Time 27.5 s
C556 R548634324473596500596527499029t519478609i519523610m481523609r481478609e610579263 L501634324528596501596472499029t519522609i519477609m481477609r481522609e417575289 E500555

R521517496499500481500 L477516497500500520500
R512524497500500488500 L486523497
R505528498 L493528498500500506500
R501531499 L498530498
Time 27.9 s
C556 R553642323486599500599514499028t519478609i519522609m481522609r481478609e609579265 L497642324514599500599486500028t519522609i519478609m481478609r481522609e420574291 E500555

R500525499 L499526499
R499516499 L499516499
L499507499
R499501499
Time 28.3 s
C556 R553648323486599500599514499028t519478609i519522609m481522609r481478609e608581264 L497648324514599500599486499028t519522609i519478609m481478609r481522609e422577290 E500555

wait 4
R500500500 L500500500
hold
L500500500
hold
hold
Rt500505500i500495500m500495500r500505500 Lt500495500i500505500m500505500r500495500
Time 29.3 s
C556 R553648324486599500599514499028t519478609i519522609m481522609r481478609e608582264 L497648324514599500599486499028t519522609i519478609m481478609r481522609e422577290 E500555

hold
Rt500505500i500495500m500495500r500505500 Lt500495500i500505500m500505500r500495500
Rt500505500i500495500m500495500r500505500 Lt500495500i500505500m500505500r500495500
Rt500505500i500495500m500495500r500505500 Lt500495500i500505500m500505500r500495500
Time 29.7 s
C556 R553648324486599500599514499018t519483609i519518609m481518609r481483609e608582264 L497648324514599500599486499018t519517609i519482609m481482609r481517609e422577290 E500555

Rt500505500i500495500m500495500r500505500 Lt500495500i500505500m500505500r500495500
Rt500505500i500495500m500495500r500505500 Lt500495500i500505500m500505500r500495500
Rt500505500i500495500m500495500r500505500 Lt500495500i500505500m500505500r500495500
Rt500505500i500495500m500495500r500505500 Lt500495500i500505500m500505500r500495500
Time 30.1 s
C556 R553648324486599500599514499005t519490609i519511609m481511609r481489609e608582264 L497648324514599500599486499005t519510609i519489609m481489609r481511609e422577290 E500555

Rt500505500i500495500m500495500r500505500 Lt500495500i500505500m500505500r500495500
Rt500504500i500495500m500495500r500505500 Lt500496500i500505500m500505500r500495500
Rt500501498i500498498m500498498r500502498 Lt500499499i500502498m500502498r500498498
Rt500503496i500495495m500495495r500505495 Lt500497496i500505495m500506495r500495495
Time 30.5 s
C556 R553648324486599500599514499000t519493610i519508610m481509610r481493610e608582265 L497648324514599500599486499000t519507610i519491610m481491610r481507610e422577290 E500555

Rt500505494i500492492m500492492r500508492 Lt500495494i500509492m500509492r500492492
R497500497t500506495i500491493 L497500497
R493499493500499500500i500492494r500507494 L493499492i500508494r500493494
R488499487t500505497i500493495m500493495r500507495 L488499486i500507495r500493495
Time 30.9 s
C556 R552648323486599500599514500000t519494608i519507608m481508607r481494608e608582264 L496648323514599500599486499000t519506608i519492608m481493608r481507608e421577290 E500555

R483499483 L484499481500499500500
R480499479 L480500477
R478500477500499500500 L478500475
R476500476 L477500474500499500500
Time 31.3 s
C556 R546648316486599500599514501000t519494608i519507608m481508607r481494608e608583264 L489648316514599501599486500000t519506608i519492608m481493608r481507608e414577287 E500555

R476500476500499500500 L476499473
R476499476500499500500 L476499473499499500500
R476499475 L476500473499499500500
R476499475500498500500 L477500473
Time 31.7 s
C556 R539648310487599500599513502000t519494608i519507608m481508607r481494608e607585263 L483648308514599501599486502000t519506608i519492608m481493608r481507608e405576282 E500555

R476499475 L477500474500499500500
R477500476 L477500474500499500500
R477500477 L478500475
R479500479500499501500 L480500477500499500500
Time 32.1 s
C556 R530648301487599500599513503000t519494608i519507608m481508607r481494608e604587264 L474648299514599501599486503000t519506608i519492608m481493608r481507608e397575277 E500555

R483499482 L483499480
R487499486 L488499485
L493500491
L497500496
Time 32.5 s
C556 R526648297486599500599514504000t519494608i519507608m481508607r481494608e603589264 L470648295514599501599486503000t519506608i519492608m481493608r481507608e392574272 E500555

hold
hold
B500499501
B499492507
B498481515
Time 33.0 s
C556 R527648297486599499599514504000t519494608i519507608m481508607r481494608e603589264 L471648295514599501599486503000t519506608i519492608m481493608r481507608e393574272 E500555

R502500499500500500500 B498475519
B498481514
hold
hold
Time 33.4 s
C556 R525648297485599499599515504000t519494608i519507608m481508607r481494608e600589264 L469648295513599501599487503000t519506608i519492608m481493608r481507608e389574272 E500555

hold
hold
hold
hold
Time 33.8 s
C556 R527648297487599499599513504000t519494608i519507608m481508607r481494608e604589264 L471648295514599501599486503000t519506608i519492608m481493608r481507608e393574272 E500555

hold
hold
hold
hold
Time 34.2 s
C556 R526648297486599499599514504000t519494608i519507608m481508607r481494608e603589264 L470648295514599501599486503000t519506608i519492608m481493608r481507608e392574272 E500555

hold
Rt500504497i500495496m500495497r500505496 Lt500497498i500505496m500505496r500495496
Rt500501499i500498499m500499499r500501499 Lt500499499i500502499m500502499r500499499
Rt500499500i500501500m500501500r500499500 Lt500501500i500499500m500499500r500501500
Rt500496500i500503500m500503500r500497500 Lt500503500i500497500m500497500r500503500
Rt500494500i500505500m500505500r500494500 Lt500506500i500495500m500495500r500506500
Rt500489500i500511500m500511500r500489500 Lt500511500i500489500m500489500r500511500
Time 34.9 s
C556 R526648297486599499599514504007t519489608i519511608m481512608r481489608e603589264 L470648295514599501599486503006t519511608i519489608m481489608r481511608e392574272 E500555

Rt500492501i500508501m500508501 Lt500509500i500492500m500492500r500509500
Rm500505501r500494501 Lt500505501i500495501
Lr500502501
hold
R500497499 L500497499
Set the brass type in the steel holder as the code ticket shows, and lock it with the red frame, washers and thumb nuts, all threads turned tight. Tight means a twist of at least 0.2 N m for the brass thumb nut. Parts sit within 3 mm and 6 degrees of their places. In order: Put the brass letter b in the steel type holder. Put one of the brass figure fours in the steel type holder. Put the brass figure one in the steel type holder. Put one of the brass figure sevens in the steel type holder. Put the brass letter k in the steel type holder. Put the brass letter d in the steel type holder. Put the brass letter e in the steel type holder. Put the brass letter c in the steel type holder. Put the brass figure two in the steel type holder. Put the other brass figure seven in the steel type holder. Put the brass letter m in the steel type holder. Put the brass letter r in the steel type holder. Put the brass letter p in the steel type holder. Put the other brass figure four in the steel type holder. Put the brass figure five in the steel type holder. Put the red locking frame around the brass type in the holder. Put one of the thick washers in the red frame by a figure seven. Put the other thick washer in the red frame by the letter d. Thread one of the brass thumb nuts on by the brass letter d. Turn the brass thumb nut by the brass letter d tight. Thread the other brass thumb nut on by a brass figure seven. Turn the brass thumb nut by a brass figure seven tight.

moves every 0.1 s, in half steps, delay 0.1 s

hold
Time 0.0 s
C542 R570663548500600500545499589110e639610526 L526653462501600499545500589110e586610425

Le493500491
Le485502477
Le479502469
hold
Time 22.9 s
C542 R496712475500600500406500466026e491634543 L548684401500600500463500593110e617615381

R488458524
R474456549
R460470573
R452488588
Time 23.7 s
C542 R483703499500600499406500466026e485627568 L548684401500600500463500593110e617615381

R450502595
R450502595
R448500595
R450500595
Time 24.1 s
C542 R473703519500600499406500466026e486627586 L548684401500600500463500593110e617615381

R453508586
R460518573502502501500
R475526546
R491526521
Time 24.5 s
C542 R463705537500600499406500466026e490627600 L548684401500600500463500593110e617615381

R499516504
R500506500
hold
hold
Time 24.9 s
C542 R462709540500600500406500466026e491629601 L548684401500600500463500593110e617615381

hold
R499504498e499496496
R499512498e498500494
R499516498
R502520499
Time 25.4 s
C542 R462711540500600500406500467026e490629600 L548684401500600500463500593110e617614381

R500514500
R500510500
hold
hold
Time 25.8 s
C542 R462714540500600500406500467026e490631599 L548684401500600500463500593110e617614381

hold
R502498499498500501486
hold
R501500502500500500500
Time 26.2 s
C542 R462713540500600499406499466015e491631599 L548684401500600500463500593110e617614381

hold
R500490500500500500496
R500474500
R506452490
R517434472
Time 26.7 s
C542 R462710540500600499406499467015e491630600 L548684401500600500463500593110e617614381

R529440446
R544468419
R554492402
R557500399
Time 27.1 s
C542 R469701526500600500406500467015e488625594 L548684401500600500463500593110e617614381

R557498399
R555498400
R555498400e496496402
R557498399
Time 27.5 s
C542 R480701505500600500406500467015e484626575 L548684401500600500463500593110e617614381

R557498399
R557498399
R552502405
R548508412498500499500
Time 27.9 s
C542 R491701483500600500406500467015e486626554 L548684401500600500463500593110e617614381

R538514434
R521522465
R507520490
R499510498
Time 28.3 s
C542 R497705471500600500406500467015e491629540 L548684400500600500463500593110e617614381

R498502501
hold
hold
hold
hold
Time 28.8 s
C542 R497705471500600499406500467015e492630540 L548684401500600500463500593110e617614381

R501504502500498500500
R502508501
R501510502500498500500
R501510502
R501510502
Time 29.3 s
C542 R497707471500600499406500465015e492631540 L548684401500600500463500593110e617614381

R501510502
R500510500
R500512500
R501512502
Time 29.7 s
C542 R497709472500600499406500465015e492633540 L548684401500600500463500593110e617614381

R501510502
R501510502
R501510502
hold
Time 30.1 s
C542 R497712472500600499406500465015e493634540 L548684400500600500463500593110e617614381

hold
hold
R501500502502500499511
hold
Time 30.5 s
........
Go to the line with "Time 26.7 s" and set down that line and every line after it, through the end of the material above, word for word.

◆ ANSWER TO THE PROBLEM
Time 26.7 s
C542 R462710540500600499406499467015e491630600 L548684401500600500463500593110e617614381

R529440446
R544468419
R554492402
R557500399
Time 27.1 s
C542 R469701526500600500406500467015e488625594 L548684401500600500463500593110e617614381

R557498399
R555498400
R555498400e496496402
R557498399
Time 27.5 s
C542 R480701505500600500406500467015e484626575 L548684401500600500463500593110e617614381

R557498399
R557498399
R552502405
R548508412498500499500
Time 27.9 s
C542 R491701483500600500406500467015e486626554 L548684401500600500463500593110e617614381

R538514434
R521522465
R507520490
R499510498
Time 28.3 s
C542 R497705471500600500406500467015e491629540 L548684400500600500463500593110e617614381

R498502501
hold
hold
hold
hold
Time 28.8 s
C542 R497705471500600499406500467015e492630540 L548684401500600500463500593110e617614381

R501504502500498500500
R502508501
R501510502500498500500
R501510502
R501510502
Time 29.3 s
C542 R497707471500600499406500465015e492631540 L548684401500600500463500593110e617614381

R501510502
R500510500
R500512500
R501512502
Time 29.7 s
C542 R497709472500600499406500465015e492633540 L548684401500600500463500593110e617614381

R501510502
R501510502
R501510502
hold
Time 30.1 s
C542 R497712472500600499406500465015e493634540 L548684400500600500463500593110e617614381

hold
hold
R501500502502500499511
hold
Time 30.5 s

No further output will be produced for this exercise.